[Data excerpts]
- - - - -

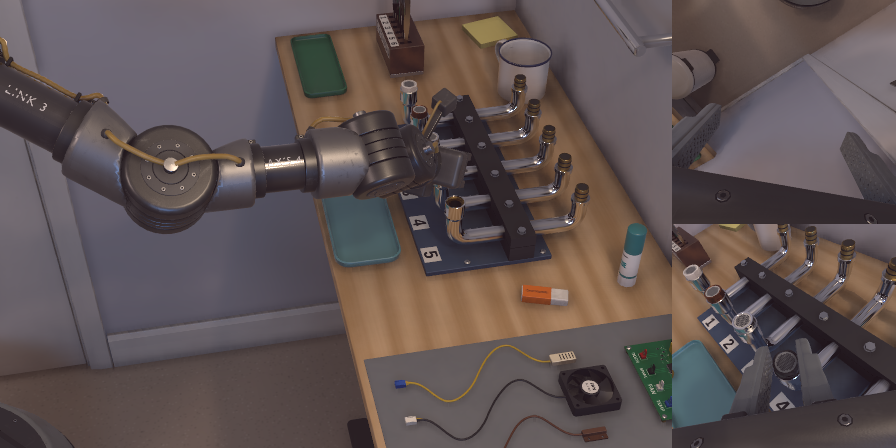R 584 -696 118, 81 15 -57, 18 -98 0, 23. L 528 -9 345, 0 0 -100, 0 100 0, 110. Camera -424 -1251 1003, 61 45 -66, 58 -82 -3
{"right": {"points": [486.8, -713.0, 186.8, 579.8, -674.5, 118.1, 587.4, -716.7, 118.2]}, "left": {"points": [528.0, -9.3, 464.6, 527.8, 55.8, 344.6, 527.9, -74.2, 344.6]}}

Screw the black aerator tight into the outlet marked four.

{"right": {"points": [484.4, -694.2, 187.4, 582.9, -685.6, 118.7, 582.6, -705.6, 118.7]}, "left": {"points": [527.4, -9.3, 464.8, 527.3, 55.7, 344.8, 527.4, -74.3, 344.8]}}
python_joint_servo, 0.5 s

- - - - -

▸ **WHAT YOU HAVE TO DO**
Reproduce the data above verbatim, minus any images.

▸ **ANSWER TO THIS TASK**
R 584 -696 118, 81 15 -57, 18 -98 0, 23. L 528 -9 345, 0 0 -100, 0 100 0, 110. Camera -424 -1251 1003, 61 45 -66, 58 -82 -3
{"right": {"points": [486.8, -713.0, 186.8, 579.8, -674.5, 118.1, 587.4, -716.7, 118.2]}, "left": {"points": [528.0, -9.3, 464.6, 527.8, 55.8, 344.6, 527.9, -74.2, 344.6]}}

Screw the black aerator tight into the outlet marked four.

{"right": {"points": [484.4, -694.2, 187.4, 582.9, -685.6, 118.7, 582.6, -705.6, 118.7]}, "left": {"points": [527.4, -9.3, 464.8, 527.3, 55.7, 344.8, 527.4, -74.3, 344.8]}}
python_joint_servo, 0.5 s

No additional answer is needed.